DaaS / Products / Automated employee database provisioning

Automated employee database provisioning

When a new employee is onboarded in HR systems, EventBridge captures the event and triggers automated creation of RDS database accounts with role-appropriate permissions, eliminating manual database user setup.

Products involved

Scenario

When HR systems emit employee onboarding events, developers can automate RDS account provisioning by routing these events through EventBridge.

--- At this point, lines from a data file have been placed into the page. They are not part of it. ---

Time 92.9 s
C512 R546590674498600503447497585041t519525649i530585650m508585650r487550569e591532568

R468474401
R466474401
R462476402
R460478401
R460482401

This eliminates manual SQL execution or console clicks, ensuring new hires instantly receive role-scoped database access upon onboarding.

Integration steps

Create a custom EventBridge bus to isolate HR traffic: aliyun eventbridge CreateEventBus --EventBusName hr-onboarding-bus
Configure an HTTP API event source to accept HR webhooks at https://<region>.eventbridge.aliyuncs.com/api/v1/events.
Define a routing rule with pattern: {"source": ["hr.system"], "detail-type": ["Employee.Onboarded"]}.
Create an API Destination targeting https://rds.aliyuncs.com. Attach a RAM role with AliyunRDSFullAccess.
Map the rule target to the destination. Set HTTP method to POST and path to /?Action=CreateAccount&Version=2014-08-15.
Configure input transformation to map HR payload fields to RDS API parameters:

``json {"DBInstanceId":"rm-uf6wjk5xxxx","AccountName":"$.detail.employee_id","AccountPassword":"$.detail.temp_pw","AccountType":"Normal"} ``

Add a second target calling GrantAccountPrivilege with AccountPrivilege mapped to $.detail.db_role (e.g., ReadWrite or ReadOnly).
Validate the pipeline: curl -X POST <eb_endpoint> -d '{"source":"hr.system","detail-type":"Employee.Onboarded","detail":{"employee_id":"dev_01","temp_pw":"P@ssw0rd!","db_role":"ReadOnly"}}'

Architecture

The HR system pushes a JSON payload to EventBridge’s HTTP API endpoint. EventBridge evaluates the payload against a pattern-matching rule, transforms the event into RDS OpenAPI parameters, and invokes the CreateAccount action via API Destination. RDS provisions the account, applies the mapped privileges, and returns a success status to EventBridge, which logs the execution for audit.

Prerequisites

Active ApsaraDB RDS instance with network access reachable from EventBridge.
RAM role with AliyunEventBridgeFullAccess and AliyunRDSFullAccess policies.
HR system capable of sending authenticated HTTPS POST requests.
EventBridge API Destination configured with VPC connector if RDS uses private networking.

Common pitfalls

Password policy violations: RDS enforces 8-32 chars with mixed case/symbols. Non-compliant HR payloads trigger InvalidPassword.
API QPS throttling: Bulk onboarding spikes exceed RDS API limits. Configure EventBridge retry policies with exponential backoff.
VPC isolation failures: API Destinations cannot reach private RDS endpoints without a VPC connector or NAT gateway.
Duplicate account errors: Reusing employee_id without idempotency checks causes AccountAlreadyExists. Append unique suffixes or pre-check existence.

Typical questions

automate database account creation for new employees
auto-provision db users when employee joins
新员工自动创建数据库账号
EventBridge触发RDS账号管理
integrate HR system with database provisioning
employee onboarding automation
自动配置数据库权限

FAQ

Q: How does the system automatically provision database accounts for new employees? A: The system automatically creates RDS database accounts with role-appropriate permissions when a new employee is onboarded in an HR system. EventBridge captures the onboarding event to trigger this workflow, eliminating manual database user setup by integrating with ApsaraDB RDS account management.